On Mon, 23 Jun 2003, David Vixie wrote:

> [robert campbell]
> > What do clients see from tinydns?  Eg, for a record of 'dying.example.com'
> > which should expire at T+1500, would it be:
> >
> > So, Client A and Client B have _nearly_ the same RR set, just with
> > different TTLs.
>
> no.  ttl does not affect rrset identity.  per [rfc2136 1.1.1] et al.

Right.  So it would be easy to implement TTD inside a nameserver (ref
tinnydns), and provide records to clients with appropriate TTLs without
fear of increasing traffic abnormally (the clients won't come back until
the record expires), and, theres no protocol change involved.  End of
argument as far as DNSEXT is concerned.

[ propagating TTD information to slaves ]

Paul Bernstein wrote:

> If you insist on corrupting the zone by retrieving it through AXFR,
> you'll get 2-second TTLs from my AXFR server.

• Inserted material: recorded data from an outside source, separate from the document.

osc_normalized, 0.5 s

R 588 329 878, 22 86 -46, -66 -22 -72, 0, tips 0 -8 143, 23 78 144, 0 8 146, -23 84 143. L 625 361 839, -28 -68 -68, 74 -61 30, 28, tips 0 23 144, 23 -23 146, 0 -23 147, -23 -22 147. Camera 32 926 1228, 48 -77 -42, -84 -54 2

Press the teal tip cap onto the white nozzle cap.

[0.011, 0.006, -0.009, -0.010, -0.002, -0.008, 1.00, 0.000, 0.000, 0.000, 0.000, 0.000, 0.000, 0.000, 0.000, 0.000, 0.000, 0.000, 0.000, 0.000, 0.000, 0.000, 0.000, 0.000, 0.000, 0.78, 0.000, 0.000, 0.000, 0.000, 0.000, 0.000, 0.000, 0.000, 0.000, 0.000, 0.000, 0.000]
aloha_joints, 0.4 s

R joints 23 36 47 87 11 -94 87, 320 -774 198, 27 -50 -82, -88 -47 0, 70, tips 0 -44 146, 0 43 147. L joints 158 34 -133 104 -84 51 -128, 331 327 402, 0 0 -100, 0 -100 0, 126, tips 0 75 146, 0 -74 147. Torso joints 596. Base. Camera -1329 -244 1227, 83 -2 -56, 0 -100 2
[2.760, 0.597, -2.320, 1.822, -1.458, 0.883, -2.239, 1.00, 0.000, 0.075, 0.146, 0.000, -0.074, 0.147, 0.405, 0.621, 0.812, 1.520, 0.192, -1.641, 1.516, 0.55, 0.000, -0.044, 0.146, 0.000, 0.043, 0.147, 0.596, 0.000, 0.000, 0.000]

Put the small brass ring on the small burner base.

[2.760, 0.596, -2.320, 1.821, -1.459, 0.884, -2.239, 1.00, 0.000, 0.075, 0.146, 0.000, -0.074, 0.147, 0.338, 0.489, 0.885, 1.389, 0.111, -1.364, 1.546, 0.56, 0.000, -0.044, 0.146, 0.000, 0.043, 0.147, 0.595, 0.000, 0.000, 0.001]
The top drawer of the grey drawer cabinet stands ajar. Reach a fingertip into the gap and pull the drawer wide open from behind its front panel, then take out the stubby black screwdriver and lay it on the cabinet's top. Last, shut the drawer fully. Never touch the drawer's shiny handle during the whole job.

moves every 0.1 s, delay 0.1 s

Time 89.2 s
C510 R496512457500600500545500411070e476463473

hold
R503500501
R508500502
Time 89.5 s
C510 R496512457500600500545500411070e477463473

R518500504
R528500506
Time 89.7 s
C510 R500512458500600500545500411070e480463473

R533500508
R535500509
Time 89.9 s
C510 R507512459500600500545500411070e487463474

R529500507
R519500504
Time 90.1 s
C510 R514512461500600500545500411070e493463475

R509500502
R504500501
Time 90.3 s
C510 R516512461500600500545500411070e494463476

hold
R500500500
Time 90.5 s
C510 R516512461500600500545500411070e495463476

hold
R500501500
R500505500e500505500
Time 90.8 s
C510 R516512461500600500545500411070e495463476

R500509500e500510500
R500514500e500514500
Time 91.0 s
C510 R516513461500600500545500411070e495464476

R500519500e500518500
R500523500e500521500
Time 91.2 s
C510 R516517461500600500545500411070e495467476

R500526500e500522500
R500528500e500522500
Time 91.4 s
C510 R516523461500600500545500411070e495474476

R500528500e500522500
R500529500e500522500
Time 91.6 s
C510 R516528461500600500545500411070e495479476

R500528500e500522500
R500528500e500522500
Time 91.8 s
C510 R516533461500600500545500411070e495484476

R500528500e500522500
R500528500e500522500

Of course, the record also
> won't disappear until the next AXFR. The effects on the secondary, and
> on clients talking to the secondary, are the same as if you had manually
> set a 2-second TTL in the first place.

So... if a record is due to expire in 1500 seconds, and you know that the
slave 'should' transfer the zone again via axfr in 1300 seconds (via SOA
values), you will merrily supply a 2 second TTL on said records, thus
causing the slave to incur unneeded traffic from clients who effectively
cannot cache the record at all and must requery for the record each time
they want it.  ( For instance, someone taking 3 seconds to reach a web
page and clicking on the 'Next' link, resulting in the record being looked
up again )

Of course, you'd argue that its because the slaves are using an outdated
protocol, but it strikes me that you've coded your nameserver to be
intentionally irritating.  'Wow'.

Supplying TTLs for expiring records based on the SOA TTL/etc values (with
dropping back to 2 second TTLs for those records which should be expired
before the slaves next refresh themselves) would be more sensible.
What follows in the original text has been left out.